Champagne digs up a battered, clear plastic storage bin from the bottom of a closet. He bought it when he started Hollywood Trucks to carry title documents, insurance records and other paperwork with him in his trunk. It now holds swag from competitors interested in forging partnerships.

One-stop shop

Film in Louisiana was more novelty than industry when Hollywood Trucks started in 2007. The state had just ramped up its film tax credit program from 20 percent to 35 percent of in-state production costs. Film producers were starting to bite.

Hiring vehicles and drivers from outside Louisiana was an added expense for production companies. Champagne said sought to make Hollywood Trucks a one-stop shop for film transportation. He added trucks and trailers customized to each aspect of a production: long counters and varied lighting for hair and makeup trailers; washers and dryers, ironing boards and sewing machines for wardrobe trailers. 

"Films, inherently, are moving companies. Every day you might have a different location," Champagne said. "The logistics side of that is an ultra-important, unbelievably complicated process. There's a real science behind it."

Hollywood Trucks grew to more than 200 vehicles by 2012 with the help of private investors. That year, Inc. Magazine featured the company on its list of the 5,000 fastest-growing ventures in the country.

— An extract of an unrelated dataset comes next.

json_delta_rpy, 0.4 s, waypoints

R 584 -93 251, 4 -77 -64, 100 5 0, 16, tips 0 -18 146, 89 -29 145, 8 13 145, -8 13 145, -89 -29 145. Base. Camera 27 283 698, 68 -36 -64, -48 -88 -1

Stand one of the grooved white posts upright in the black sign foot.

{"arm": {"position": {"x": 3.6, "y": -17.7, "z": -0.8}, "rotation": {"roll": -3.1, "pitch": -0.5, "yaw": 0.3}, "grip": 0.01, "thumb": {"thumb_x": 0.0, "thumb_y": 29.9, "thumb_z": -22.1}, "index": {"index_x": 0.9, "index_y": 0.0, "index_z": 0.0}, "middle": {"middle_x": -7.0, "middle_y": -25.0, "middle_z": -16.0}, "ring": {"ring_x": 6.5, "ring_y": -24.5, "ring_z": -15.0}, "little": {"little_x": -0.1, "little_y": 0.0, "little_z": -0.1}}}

Over the past two years, Champagne has poured his enthusiasm into Ecoluxe, a new Hollywood Trucks line of environmentally friendly talent trailers. The trailers are built with recycled, low-toxin materials and outfitted with solar panels.

Champagne worked closely with a local solar company to design a system that allows the Ecoluxe trailer to run on a mix of solar and generator power. He spent nights tearing apart brand new trailers, searching for ways to make them better, more efficient.

He rejects the notion that "going green" translates to added cost. It saves money and it is the future, at least for Hollywood Trucks, he said.

"What's more cost effective than not burning fuel everyday?" he asked.

Up next: global expansion. Last February, Hollywood Trucks signed a deal to provide entertainment transportation for Pinewood Atlanta Studios. That led to a partnership with parent Pinewood Studios, which is based in the United Kingdom.

Champagne expects to have small fleets up and running in both areas later this year.